Have you ever heard your doctor say: “I am sorry Sir/Madam, but the antibiotic that was prescribed is not working due to antibiotic resistance; we have to identify a new antibiotic that will work for you?" The discovery of new compounds that kill bacteria and or inhibit bacterial growth is an everlasting quest.
In order to discover new antibiotics to fight bacterial infections, researchers must first discover enzymes or mechanisms that are present in bacteria that are preferably not associated with humans. Once the bacterial enzyme or mechanism is identified, researchers can begin the process of discovery by identifying compounds that are able to block enzyme or mechanism activity which will prevent the bacteria from growing (bacteriostatic effect) or kill the bacteria (antibiotic effect).

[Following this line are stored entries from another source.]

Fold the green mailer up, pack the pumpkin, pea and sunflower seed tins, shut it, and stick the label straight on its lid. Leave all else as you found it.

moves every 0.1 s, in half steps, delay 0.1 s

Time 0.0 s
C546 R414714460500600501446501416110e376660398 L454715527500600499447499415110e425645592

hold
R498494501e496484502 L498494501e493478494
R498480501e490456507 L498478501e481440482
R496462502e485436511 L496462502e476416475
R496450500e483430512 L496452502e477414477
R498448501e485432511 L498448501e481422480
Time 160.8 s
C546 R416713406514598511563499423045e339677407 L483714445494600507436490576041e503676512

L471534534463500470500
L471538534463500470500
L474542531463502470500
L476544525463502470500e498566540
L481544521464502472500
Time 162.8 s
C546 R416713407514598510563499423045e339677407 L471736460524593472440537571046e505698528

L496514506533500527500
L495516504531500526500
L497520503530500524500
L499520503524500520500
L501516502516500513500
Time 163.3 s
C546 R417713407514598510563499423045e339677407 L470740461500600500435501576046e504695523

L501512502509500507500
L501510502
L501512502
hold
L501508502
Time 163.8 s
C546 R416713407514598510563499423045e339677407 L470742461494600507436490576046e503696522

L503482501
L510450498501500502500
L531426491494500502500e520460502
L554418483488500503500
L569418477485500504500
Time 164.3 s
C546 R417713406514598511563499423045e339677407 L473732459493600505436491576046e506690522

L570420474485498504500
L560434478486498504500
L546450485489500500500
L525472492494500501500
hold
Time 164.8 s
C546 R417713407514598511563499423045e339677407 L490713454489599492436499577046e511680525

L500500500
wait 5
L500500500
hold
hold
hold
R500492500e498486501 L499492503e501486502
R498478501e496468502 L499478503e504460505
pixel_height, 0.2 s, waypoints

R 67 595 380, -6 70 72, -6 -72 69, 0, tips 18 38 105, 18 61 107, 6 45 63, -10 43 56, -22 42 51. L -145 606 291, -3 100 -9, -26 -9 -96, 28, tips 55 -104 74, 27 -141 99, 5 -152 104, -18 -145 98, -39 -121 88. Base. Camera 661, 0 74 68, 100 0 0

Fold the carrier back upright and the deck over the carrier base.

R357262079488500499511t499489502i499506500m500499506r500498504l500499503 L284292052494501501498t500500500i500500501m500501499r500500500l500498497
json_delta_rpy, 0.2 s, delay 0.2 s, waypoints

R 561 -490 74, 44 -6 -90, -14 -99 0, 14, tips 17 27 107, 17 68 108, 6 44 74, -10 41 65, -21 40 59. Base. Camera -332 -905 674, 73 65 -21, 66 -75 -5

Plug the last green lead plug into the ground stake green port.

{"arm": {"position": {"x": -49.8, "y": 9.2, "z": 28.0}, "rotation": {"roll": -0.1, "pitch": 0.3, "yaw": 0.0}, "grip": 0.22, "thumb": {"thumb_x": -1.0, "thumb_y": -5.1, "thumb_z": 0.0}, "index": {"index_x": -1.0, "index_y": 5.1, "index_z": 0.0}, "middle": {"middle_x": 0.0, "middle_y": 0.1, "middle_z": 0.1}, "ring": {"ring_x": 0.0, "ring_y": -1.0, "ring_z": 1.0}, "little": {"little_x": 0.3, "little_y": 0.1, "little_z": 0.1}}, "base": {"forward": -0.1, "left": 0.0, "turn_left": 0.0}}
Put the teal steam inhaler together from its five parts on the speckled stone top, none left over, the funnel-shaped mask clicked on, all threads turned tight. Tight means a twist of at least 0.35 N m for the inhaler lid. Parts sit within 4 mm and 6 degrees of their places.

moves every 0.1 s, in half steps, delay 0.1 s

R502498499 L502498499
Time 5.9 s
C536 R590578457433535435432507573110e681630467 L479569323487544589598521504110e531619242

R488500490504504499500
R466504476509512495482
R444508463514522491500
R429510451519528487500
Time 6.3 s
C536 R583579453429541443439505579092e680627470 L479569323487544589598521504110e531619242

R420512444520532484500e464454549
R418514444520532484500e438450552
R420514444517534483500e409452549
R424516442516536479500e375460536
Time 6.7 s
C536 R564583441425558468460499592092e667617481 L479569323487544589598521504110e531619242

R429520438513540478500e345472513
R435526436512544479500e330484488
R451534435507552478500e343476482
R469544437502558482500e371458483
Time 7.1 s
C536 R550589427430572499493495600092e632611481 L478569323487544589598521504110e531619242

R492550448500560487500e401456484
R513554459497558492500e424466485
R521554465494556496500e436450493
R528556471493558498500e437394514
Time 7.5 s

Students will perform experiments to observe the action of the enzyme in a living organism to answer the following question? Is enzyme X a good target for antibiotic development? Students will also utilize various computer programs that researchers use in this endeavor.
BLAST AWAY: Students will be introduced to Basic Local Alignment Search Tool (BLAST) computer program that is used compare proteins from different organisms.
Enzyme Purification and Detection: Students will perform enzyme purification and detect the purified enzyme by protein electrophoresis on an enzyme that is directly involved in bacterial cell wall biosynthesis
Functional complementation: Students will perform this critical test to assess if the enzyme in question is absolutely essential for bacteria growth.